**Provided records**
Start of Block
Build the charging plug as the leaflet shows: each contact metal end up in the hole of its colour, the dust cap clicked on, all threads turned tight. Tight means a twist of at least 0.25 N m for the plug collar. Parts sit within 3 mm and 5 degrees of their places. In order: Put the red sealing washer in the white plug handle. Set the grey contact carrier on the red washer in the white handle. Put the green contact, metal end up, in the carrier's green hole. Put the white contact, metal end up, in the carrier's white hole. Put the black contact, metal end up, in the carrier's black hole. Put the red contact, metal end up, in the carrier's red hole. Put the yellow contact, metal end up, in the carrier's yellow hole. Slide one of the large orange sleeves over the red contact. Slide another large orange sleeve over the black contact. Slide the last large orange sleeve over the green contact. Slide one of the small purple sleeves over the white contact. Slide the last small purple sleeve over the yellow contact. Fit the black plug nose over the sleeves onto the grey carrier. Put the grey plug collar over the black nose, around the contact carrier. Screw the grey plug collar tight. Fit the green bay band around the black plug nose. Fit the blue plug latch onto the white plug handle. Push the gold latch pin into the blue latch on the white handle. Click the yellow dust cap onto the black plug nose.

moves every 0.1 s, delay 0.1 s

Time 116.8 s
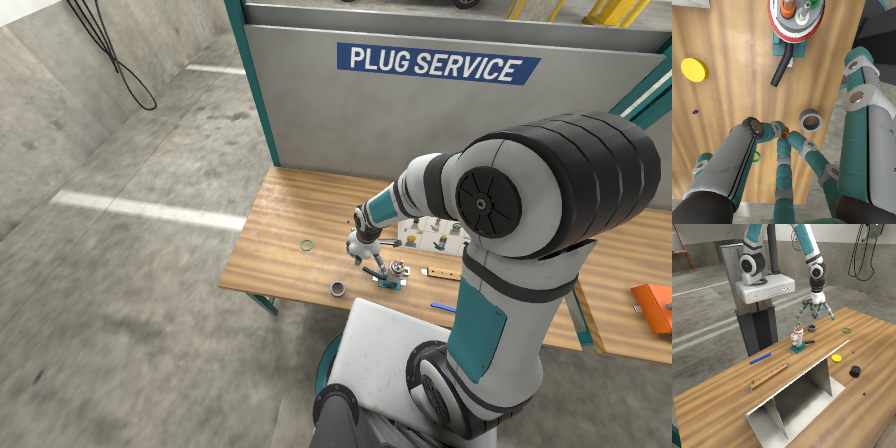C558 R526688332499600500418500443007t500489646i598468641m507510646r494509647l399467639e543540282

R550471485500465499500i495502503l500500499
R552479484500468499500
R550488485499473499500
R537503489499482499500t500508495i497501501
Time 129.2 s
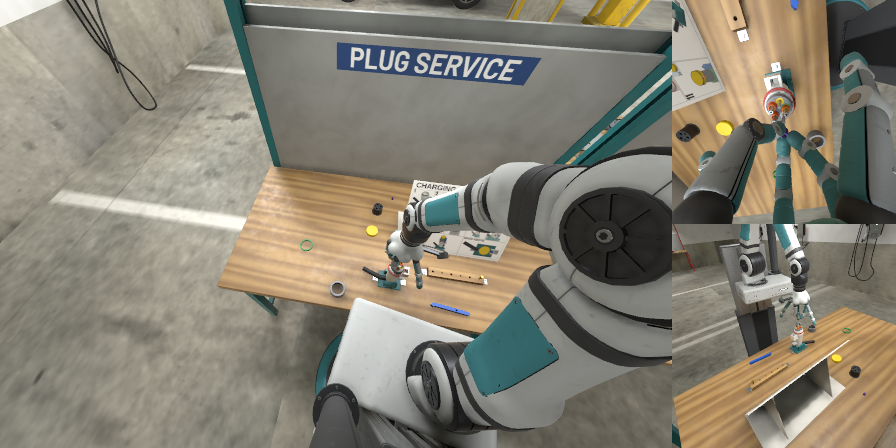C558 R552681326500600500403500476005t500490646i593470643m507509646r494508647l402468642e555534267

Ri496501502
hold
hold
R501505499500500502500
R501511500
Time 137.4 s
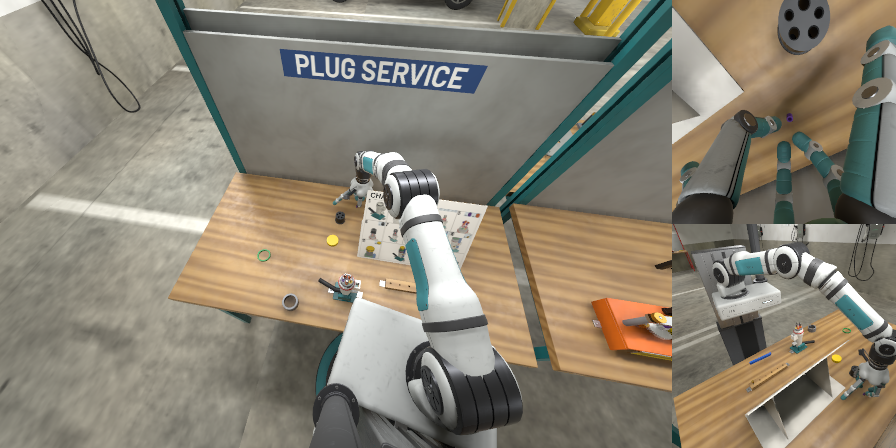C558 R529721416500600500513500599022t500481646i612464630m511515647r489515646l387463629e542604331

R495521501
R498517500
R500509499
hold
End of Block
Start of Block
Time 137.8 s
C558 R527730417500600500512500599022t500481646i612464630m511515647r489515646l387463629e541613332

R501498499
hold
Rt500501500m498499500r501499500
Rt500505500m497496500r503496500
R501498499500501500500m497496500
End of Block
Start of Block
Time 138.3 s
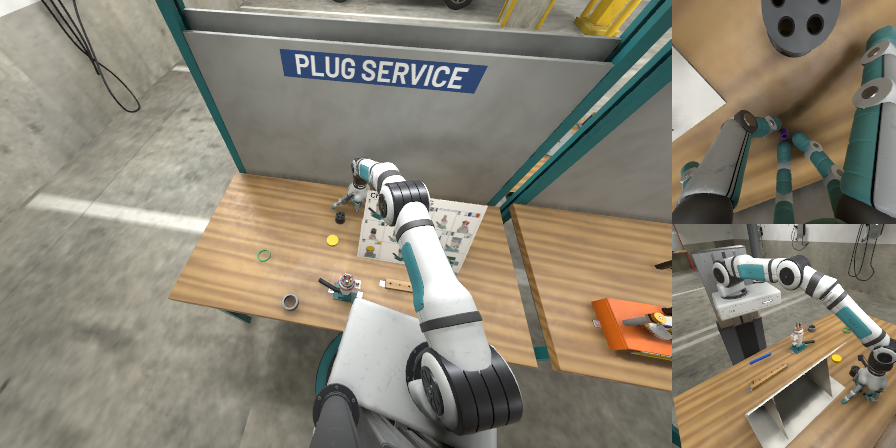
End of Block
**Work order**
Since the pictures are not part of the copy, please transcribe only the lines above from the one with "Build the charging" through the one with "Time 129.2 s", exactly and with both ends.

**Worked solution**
Build the charging plug as the leaflet shows: each contact metal end up in the hole of its colour, the dust cap clicked on, all threads turned tight. Tight means a twist of at least 0.25 N m for the plug collar. Parts sit within 3 mm and 5 degrees of their places. In order: Put the red sealing washer in the white plug handle. Set the grey contact carrier on the red washer in the white handle. Put the green contact, metal end up, in the carrier's green hole. Put the white contact, metal end up, in the carrier's white hole. Put the black contact, metal end up, in the carrier's black hole. Put the red contact, metal end up, in the carrier's red hole. Put the yellow contact, metal end up, in the carrier's yellow hole. Slide one of the large orange sleeves over the red contact. Slide another large orange sleeve over the black contact. Slide the last large orange sleeve over the green contact. Slide one of the small purple sleeves over the white contact. Slide the last small purple sleeve over the yellow contact. Fit the black plug nose over the sleeves onto the grey carrier. Put the grey plug collar over the black nose, around the contact carrier. Screw the grey plug collar tight. Fit the green bay band around the black plug nose. Fit the blue plug latch onto the white plug handle. Push the gold latch pin into the blue latch on the white handle. Click the yellow dust cap onto the black plug nose.

moves every 0.1 s, delay 0.1 s

Time 116.8 s
C558 R526688332499600500418500443007t500489646i598468641m507510646r494509647l399467639e543540282

R550471485500465499500i495502503l500500499
R552479484500468499500
R550488485499473499500
R537503489499482499500t500508495i497501501
Time 129.2 s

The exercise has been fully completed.